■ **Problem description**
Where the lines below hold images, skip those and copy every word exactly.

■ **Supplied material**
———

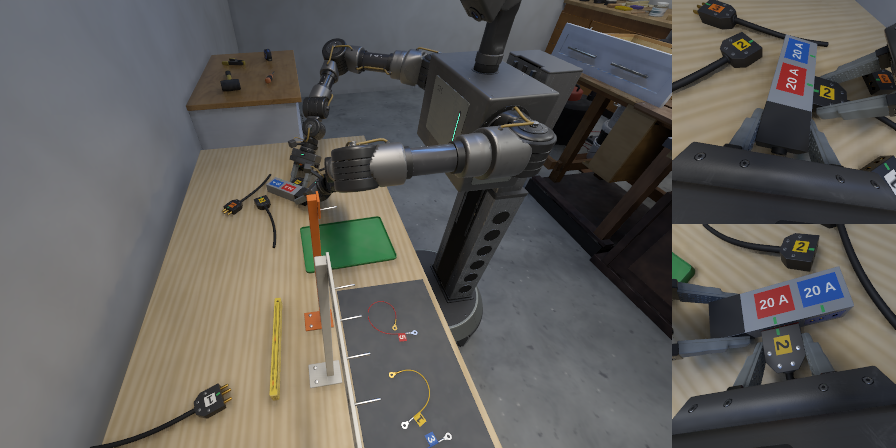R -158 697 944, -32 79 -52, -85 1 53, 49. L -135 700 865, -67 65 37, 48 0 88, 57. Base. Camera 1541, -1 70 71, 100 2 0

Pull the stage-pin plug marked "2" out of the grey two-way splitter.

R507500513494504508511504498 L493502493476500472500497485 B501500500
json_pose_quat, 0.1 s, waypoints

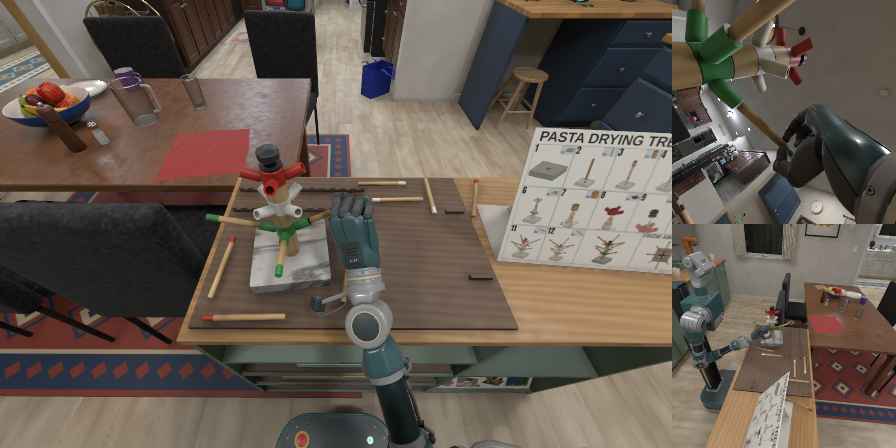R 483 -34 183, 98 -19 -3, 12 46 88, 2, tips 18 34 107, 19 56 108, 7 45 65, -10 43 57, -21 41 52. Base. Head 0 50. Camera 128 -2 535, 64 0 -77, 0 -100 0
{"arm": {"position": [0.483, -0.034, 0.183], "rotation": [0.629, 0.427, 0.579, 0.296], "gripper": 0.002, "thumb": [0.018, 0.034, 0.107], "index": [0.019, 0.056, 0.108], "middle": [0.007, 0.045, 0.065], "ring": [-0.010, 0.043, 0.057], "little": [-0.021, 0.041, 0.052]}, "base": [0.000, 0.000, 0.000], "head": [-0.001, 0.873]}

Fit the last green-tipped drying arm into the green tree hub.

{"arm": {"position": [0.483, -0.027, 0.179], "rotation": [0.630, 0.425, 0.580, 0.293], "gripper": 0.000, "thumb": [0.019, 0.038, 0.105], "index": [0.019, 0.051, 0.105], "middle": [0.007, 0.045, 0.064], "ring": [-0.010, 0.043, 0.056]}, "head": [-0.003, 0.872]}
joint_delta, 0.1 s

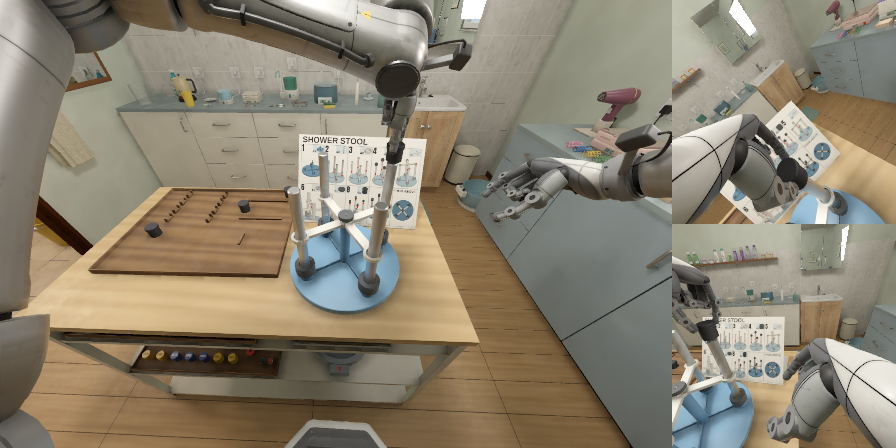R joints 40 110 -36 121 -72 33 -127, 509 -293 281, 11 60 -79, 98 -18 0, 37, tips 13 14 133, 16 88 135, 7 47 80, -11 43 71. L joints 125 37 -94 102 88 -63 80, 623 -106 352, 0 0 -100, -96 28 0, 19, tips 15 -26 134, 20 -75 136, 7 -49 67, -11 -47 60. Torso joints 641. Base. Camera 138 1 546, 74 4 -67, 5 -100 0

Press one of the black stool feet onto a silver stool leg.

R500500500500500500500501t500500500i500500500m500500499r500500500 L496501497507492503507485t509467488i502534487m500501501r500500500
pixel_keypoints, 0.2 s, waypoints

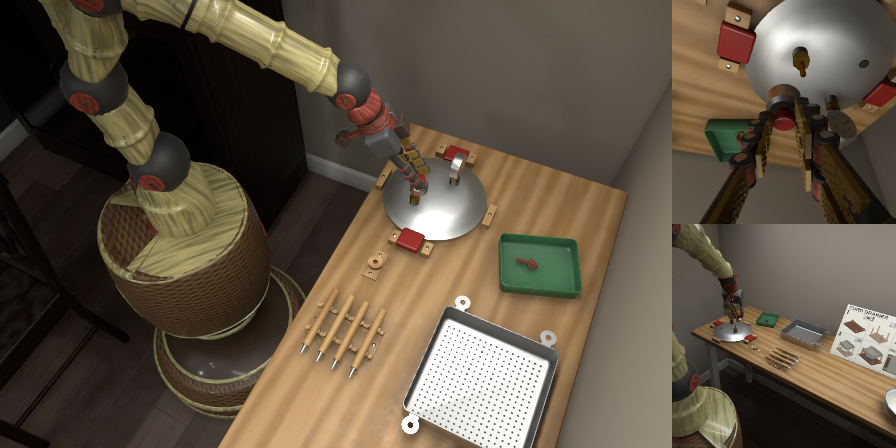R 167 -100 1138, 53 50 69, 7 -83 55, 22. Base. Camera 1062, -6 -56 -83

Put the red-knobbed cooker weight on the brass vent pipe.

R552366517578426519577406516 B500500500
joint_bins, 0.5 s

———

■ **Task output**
R -158 697 944, -32 79 -52, -85 1 53, 49. L -135 700 865, -67 65 37, 48 0 88, 57. Base. Camera 1541, -1 70 71, 100 2 0

Pull the stage-pin plug marked "2" out of the grey two-way splitter.

R507500513494504508511504498 L493502493476500472500497485 B501500500
json_pose_quat, 0.1 s, waypoints

R 483 -34 183, 98 -19 -3, 12 46 88, 2, tips 18 34 107, 19 56 108, 7 45 65, -10 43 57, -21 41 52. Base. Head 0 50. Camera 128 -2 535, 64 0 -77, 0 -100 0
{"arm": {"position": [0.483, -0.034, 0.183], "rotation": [0.629, 0.427, 0.579, 0.296], "gripper": 0.002, "thumb": [0.018, 0.034, 0.107], "index": [0.019, 0.056, 0.108], "middle": [0.007, 0.045, 0.065], "ring": [-0.010, 0.043, 0.057], "little": [-0.021, 0.041, 0.052]}, "base": [0.000, 0.000, 0.000], "head": [-0.001, 0.873]}

Fit the last green-tipped drying arm into the green tree hub.

{"arm": {"position": [0.483, -0.027, 0.179], "rotation": [0.630, 0.425, 0.580, 0.293], "gripper": 0.000, "thumb": [0.019, 0.038, 0.105], "index": [0.019, 0.051, 0.105], "middle": [0.007, 0.045, 0.064], "ring": [-0.010, 0.043, 0.056]}, "head": [-0.003, 0.872]}
joint_delta, 0.1 s

R joints 40 110 -36 121 -72 33 -127, 509 -293 281, 11 60 -79, 98 -18 0, 37, tips 13 14 133, 16 88 135, 7 47 80, -11 43 71. L joints 125 37 -94 102 88 -63 80, 623 -106 352, 0 0 -100, -96 28 0, 19, tips 15 -26 134, 20 -75 136, 7 -49 67, -11 -47 60. Torso joints 641. Base. Camera 138 1 546, 74 4 -67, 5 -100 0

Press one of the black stool feet onto a silver stool leg.

R500500500500500500500501t500500500i500500500m500500499r500500500 L496501497507492503507485t509467488i502534487m500501501r500500500
pixel_keypoints, 0.2 s, waypoints

R 167 -100 1138, 53 50 69, 7 -83 55, 22. Base. Camera 1062, -6 -56 -83

Put the red-knobbed cooker weight on the brass vent pipe.

R552366517578426519577406516 B500500500
joint_bins, 0.5 s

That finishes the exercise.